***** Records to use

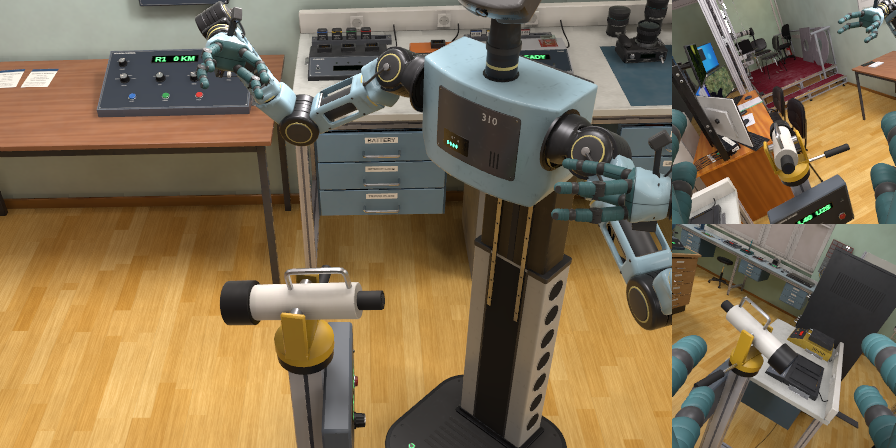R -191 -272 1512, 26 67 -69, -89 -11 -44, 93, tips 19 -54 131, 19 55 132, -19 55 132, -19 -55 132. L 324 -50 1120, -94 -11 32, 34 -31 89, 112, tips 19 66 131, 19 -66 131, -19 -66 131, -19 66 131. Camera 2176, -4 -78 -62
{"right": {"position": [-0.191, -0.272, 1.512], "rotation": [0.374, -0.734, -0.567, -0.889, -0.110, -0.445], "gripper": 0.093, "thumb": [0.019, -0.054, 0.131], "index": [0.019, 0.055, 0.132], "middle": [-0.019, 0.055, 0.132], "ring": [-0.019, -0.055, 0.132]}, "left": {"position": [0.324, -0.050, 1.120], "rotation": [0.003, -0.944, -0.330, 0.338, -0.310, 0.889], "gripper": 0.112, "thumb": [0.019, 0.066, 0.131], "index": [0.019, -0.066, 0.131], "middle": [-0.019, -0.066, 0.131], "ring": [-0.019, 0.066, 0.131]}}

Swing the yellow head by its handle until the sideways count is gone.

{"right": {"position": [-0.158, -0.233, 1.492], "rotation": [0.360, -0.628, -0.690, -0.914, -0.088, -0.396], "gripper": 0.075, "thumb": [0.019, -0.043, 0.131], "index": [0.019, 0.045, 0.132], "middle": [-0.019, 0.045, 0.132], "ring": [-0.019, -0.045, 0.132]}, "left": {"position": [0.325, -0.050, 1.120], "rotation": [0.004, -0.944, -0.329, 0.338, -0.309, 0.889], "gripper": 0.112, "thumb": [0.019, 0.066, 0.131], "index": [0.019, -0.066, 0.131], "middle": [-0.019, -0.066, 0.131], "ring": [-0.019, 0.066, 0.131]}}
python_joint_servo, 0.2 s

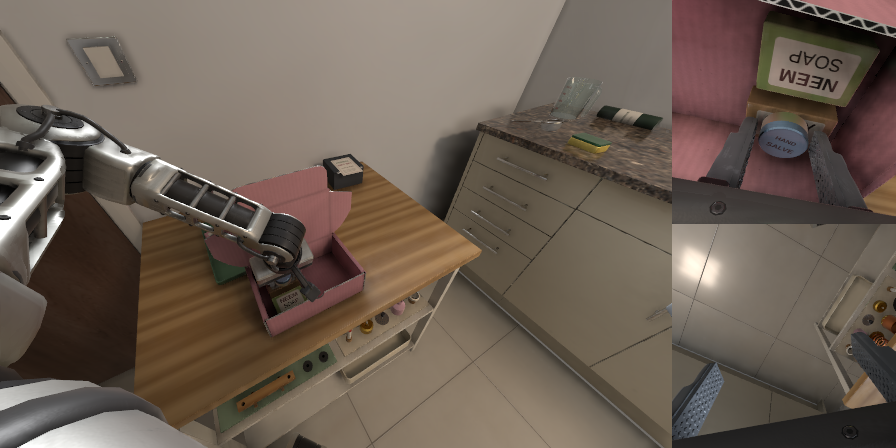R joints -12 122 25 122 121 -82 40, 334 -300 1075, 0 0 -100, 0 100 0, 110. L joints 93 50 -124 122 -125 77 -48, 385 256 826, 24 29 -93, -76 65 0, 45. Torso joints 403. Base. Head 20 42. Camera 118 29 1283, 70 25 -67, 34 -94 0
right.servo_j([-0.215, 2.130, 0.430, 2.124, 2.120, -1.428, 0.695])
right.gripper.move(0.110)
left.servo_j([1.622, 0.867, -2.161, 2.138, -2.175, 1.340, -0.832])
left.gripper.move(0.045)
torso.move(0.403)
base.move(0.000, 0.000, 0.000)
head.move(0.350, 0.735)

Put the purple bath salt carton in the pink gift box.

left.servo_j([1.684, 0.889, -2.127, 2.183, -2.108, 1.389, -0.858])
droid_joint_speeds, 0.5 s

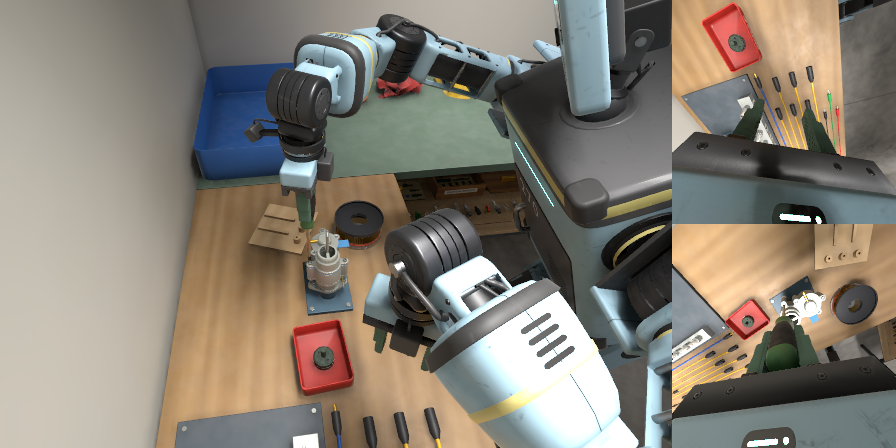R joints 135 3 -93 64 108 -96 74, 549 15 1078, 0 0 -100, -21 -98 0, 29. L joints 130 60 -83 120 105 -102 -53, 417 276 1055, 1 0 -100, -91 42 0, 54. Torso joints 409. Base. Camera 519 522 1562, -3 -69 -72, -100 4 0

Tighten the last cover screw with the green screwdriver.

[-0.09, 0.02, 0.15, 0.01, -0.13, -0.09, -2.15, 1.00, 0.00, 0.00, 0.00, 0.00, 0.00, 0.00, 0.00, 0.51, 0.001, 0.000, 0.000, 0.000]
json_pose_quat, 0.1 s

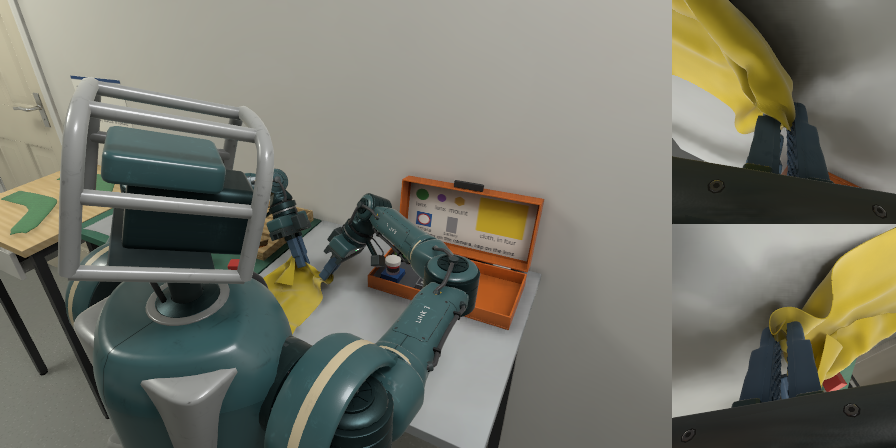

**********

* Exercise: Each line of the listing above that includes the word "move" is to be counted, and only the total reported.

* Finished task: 5